AJ, the control is usually with the independent Reserve boards and their governors. As Khanu pointed out, countries like India, china, Pak would not want to let their currency appreciate because they depend on export income a lot more than one might think. Domestic demand can do away with that....as living standards improve.

This is also a huge risk for countries like China that risk capital flight in the event of such appreciation. Usually when countries make the decision to not appreciate the currency for such reasons one of the other risks is that market makes the adjustment through rising inflation.

Spot on :k: I meant and wrote exactly the same…only that my english is not too good :stuck_out_tongue:

hmmm so what if tomorrow countries decide to change the currency in which they hold their reserves? what happens then?

^ US is fked.

Babay: That’s a good point actually.
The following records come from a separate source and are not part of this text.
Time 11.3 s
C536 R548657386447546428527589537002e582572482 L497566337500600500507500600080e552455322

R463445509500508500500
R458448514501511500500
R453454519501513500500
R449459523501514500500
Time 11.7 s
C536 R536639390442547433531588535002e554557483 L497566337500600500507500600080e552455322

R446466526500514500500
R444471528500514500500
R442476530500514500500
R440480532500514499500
You are actually right. A number of countries decided to hold ‘part’ of their reserves in Euro (Pakistan being one of them) some time back…since Euro maintained a sustaining upward trend in its exchange rate against the dollar. This approach is prudent from (in this case Pakistan’s point of view), since if the US economy goes bust (meaning US dollar loses value and hence our reserves which are kept in US dollars become worthless all of a sudden), we would be left on heaps of paper with no value…eventual country default ho jaega ga khudanakhuasta. Hence, based on the formula of not keeping all your eggs in one basket, part of the reserves were/are being kept in Euros as well.

Matsui: Please…thora halka haath rakhein yar.
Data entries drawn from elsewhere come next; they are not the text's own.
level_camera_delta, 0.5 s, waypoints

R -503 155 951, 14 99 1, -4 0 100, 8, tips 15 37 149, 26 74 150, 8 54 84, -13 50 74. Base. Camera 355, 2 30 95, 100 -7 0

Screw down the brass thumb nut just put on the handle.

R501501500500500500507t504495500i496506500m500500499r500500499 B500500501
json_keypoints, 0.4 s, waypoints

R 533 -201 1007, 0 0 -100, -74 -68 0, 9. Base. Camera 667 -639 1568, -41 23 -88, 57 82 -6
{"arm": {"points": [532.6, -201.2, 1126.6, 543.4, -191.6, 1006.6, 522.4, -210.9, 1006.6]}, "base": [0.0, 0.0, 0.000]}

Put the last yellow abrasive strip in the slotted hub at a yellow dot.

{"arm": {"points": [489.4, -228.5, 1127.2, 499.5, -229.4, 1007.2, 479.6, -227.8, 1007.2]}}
PS: US is doing that anyways no? :hehe:

well currency itself is nothing.. it has something on it's back.. something it represents.. and since it's no longer tied to Gold anymore.. why is the US currency strong?? Is it because oil is traded in Dollars?? what if oil producing countries start selling it for Euros??

^BabaG to my mind..in effect, it still is tied to gold and/or a couple of other items (someone please correct me if i am wrong)

Fact of the matter is the US economy is the largest, most stable and the most innovative economy in the world. Look at the high deficits, large consumer debt, large tade imbalances...non eof these things matter because the propects of US economy are and will be for the next 50 years the most rosy on an absolute scale than any other economy in the world. SO move the currecy pegs at your own risk. Move it to Euro..where the avg. age of the population is going to be 80% higher than the US in 30 yrs. Move it to China, where th erisk of capital flight makes the chinkos put down the pork fried rice and run to Uncle Sam for help...move it to the Yen (remember the Yen in the eighties?) where corporate governance and higli leveraged banking sector cannot shake out of its doldrums...plus "Deflation Hai hai".